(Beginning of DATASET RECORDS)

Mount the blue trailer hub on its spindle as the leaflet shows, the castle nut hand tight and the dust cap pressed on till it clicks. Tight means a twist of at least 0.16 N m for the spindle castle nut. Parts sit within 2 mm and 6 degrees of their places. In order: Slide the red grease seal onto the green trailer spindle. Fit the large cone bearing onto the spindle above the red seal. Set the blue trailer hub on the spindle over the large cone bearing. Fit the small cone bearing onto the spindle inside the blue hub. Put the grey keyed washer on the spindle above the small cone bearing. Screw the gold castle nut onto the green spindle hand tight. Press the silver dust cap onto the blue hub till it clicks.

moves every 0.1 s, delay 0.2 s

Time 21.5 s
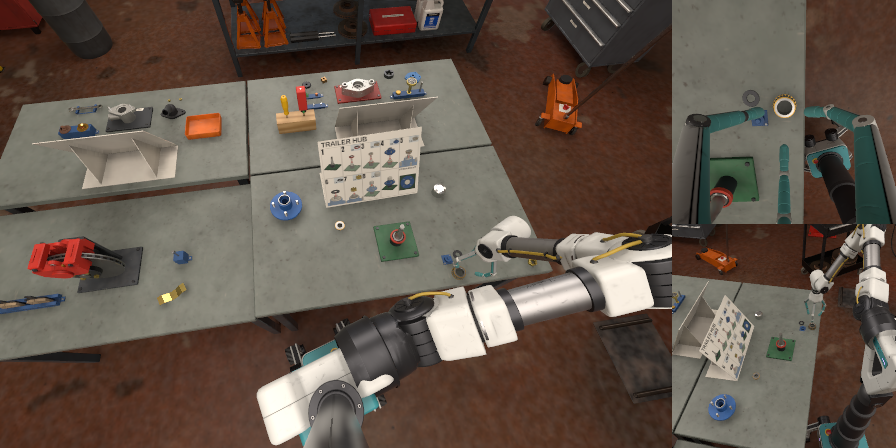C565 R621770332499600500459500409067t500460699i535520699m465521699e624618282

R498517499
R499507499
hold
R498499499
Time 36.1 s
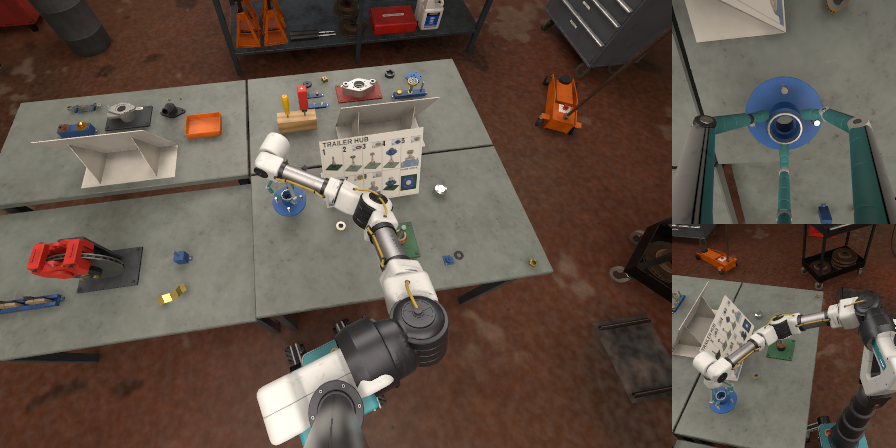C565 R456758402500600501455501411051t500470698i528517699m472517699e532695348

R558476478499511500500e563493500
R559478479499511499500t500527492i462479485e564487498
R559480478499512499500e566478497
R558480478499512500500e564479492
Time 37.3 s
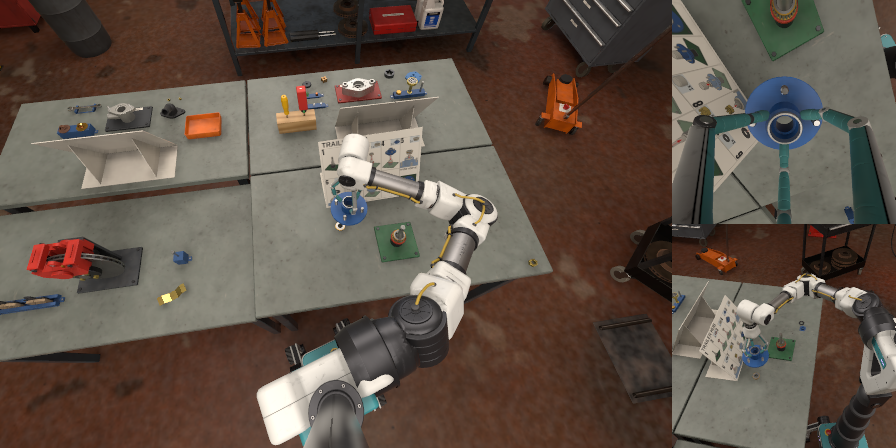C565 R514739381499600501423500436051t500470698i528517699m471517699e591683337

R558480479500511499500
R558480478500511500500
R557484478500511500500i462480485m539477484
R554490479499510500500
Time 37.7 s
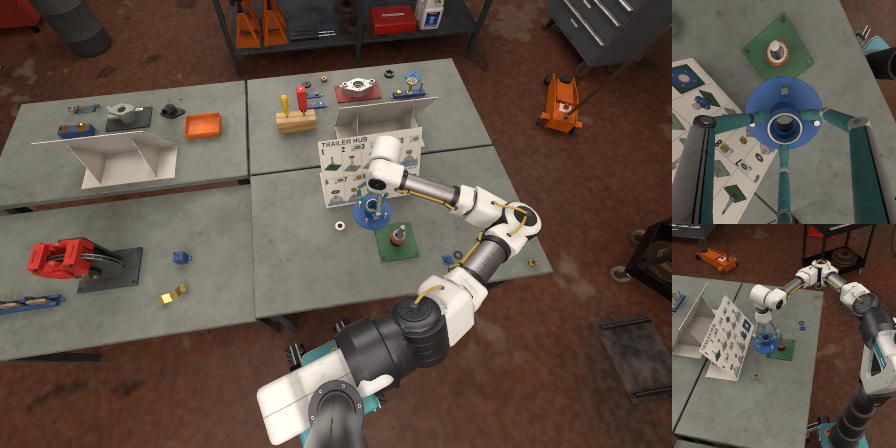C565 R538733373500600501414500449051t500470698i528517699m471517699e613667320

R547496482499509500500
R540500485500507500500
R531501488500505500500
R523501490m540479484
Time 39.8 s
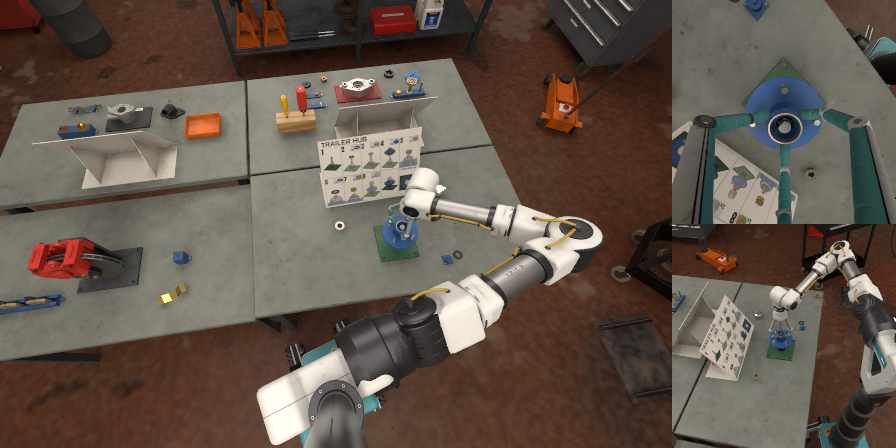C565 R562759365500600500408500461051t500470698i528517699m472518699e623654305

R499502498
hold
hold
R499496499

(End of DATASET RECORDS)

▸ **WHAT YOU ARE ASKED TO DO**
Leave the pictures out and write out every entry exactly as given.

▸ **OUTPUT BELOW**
Mount the blue trailer hub on its spindle as the leaflet shows, the castle nut hand tight and the dust cap pressed on till it clicks. Tight means a twist of at least 0.16 N m for the spindle castle nut. Parts sit within 2 mm and 6 degrees of their places. In order: Slide the red grease seal onto the green trailer spindle. Fit the large cone bearing onto the spindle above the red seal. Set the blue trailer hub on the spindle over the large cone bearing. Fit the small cone bearing onto the spindle inside the blue hub. Put the grey keyed washer on the spindle above the small cone bearing. Screw the gold castle nut onto the green spindle hand tight. Press the silver dust cap onto the blue hub till it clicks.

moves every 0.1 s, delay 0.2 s

Time 21.5 s
C565 R621770332499600500459500409067t500460699i535520699m465521699e624618282

R498517499
R499507499
hold
R498499499
Time 36.1 s
C565 R456758402500600501455501411051t500470698i528517699m472517699e532695348

R558476478499511500500e563493500
R559478479499511499500t500527492i462479485e564487498
R559480478499512499500e566478497
R558480478499512500500e564479492
Time 37.3 s
C565 R514739381499600501423500436051t500470698i528517699m471517699e591683337

R558480479500511499500
R558480478500511500500
R557484478500511500500i462480485m539477484
R554490479499510500500
Time 37.7 s
C565 R538733373500600501414500449051t500470698i528517699m471517699e613667320

R547496482499509500500
R540500485500507500500
R531501488500505500500
R523501490m540479484
Time 39.8 s
C565 R562759365500600500408500461051t500470698i528517699m472518699e623654305

R499502498
hold
hold
R499496499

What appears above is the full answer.